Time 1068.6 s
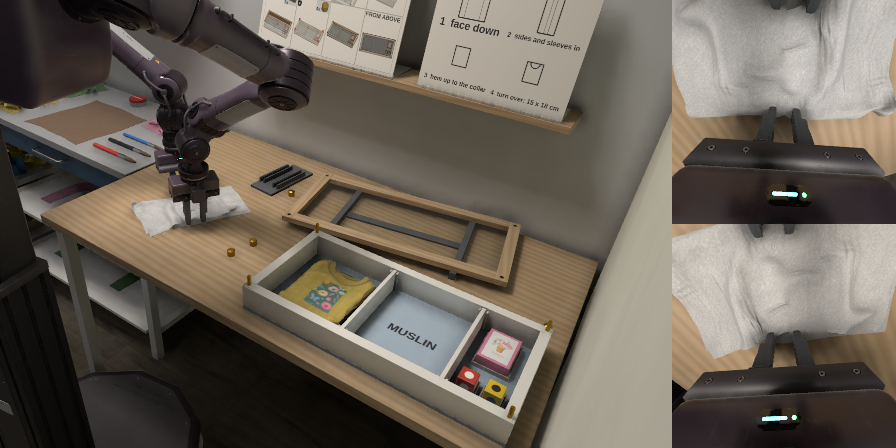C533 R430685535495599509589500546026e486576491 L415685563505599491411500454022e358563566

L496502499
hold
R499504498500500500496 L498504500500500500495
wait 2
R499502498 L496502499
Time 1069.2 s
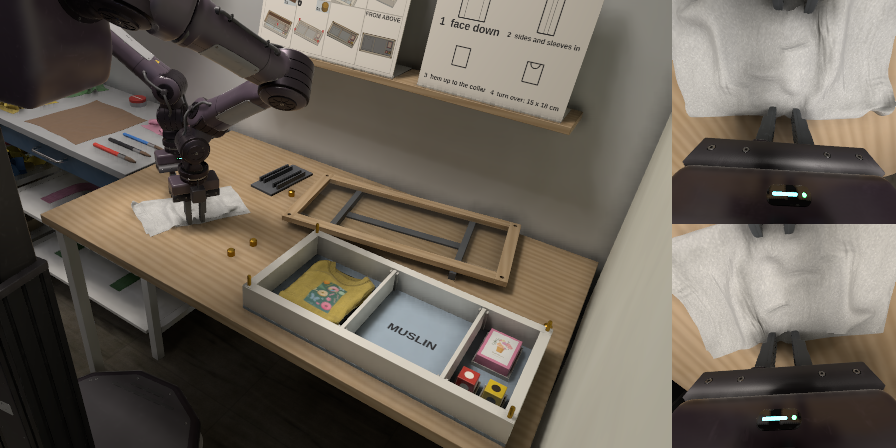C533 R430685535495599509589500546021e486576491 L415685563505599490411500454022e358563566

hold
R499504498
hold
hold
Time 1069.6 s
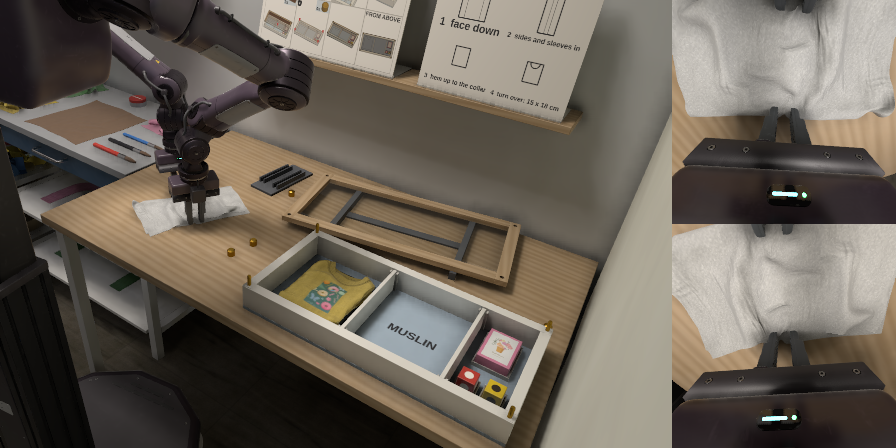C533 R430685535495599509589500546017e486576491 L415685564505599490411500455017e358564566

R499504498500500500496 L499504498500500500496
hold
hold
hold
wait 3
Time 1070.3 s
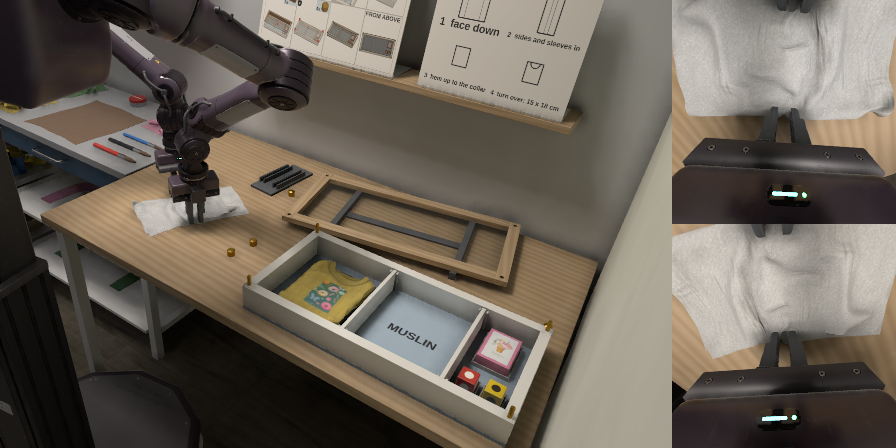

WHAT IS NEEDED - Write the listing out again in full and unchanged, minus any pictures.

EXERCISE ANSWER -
Time 1068.6 s
C533 R430685535495599509589500546026e486576491 L415685563505599491411500454022e358563566

L496502499
hold
R499504498500500500496 L498504500500500500495
wait 2
R499502498 L496502499
Time 1069.2 s
C533 R430685535495599509589500546021e486576491 L415685563505599490411500454022e358563566

hold
R499504498
hold
hold
Time 1069.6 s
C533 R430685535495599509589500546017e486576491 L415685564505599490411500455017e358564566

R499504498500500500496 L499504498500500500496
hold
hold
hold
wait 3
Time 1070.3 s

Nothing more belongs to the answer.